To migrate data in Flink mode, you need to create a Flink cluster of version 1.14.0.
To use the incremental synchronization feature, you need to enable synchronous replication for HBase tables by setting the REPLICATION_SCOPE parameter to 1.

Limitations

Limitations on the source database

Do not perform DDL operations for database or schema changes during schema migration or full migration. Otherwise, the data migration task may be interrupted.
Only HBase 1.2.0-cdh5.15.2 and 2.4.13 are supported.
The migration of tag data, full verification, and reverse incremental migration are not supported.
The incremental data of the source HBase database cannot be migrated in bulkload mode during incremental synchronization.

Considerations

To ensure the performance of a data migration task, we recommend that you migrate no more than 1,000 tables at a time.
OMS Community Edition cannot obtain the statistics of tables in an HBase database. Therefore, the progress and estimated time displayed on all pages are inaccurate. You can calculate the amount of time required based on the displayed real-time requests per second (RPS) value and the actual number of table records.
Incremental data of an HBase database is replicated by using a peer, which is created in the source HBase database. If the process for incremental synchronization of OMS Community Edition is paused for a long time, the incremental data of the source HBase database may not be sent to the incremental synchronization task of OMS Community Edition for processing. This results in full usage of disks.
The start timestamp of incremental synchronization from the HBase database for a peer is related only to the time when the peer was created, and cannot be specified. If the peer is deleted, you need to create a new data migration task and initialize the full migration task.
During migration in Flink mode, if you want to stop the migration process, you must stop the Flink jobs as well as the full migration and incremental synchronization tasks in OMS Community Edition.

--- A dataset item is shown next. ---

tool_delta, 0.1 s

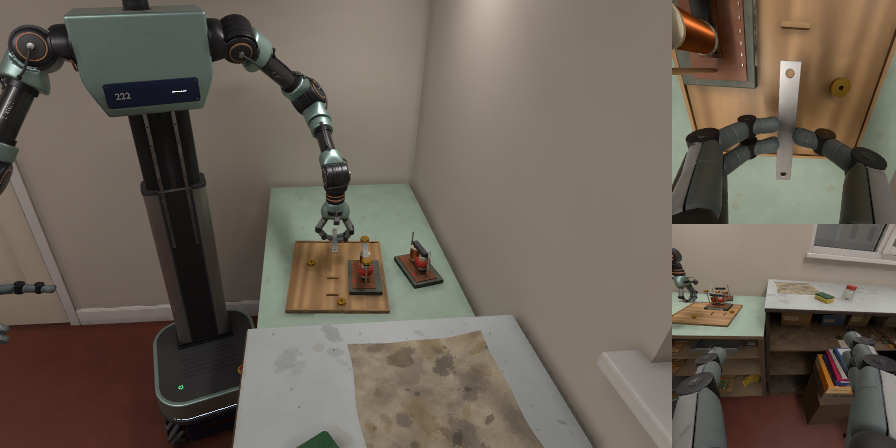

You can find the corresponding Flink jobs based on the ID of the data migration task in the console of OMS Community Edition.
- Full migration job: OMS_BATCH_{task ID in OMS Community Edition}
- Incremental synchronization job: OMS_STREAM_{task ID in OMS Community Edition}
  
  You can also obtain information about the corresponding Flink jobs by viewing the flink_jobid file in the /home/ds/run/{component ID}/conf/ directory in the container of OMS Community Edition.
No statistics are provided for the incremental synchronization task that migrates incremental data from the HBase database to OBKV.

Data type mappings

By default, a column family in the HBase database maps to a table schema in OBKV:

create table if not exists {TABLE_NAME} -- Maps HBase {namespace}.{table_name}${column_family}.
(
    `K` varbinary(1024) not null, -- Maps the HBase rowkey.
    `Q` varbinary(256) not null,  -- Maps the column in the HBase column family.
    `T` bigint not null,          -- Maps the HBase version/timestamp.
    `V` varbinary(1048576),       -- Maps the HBase value.
    primary key(`K`, `Q`, `T`))
partition by key(`K`) partitions 64

You can specify the default CREATE TABLE statement in OBKV for schema migration by modifying the value of the struct.obkv.createtable parameter.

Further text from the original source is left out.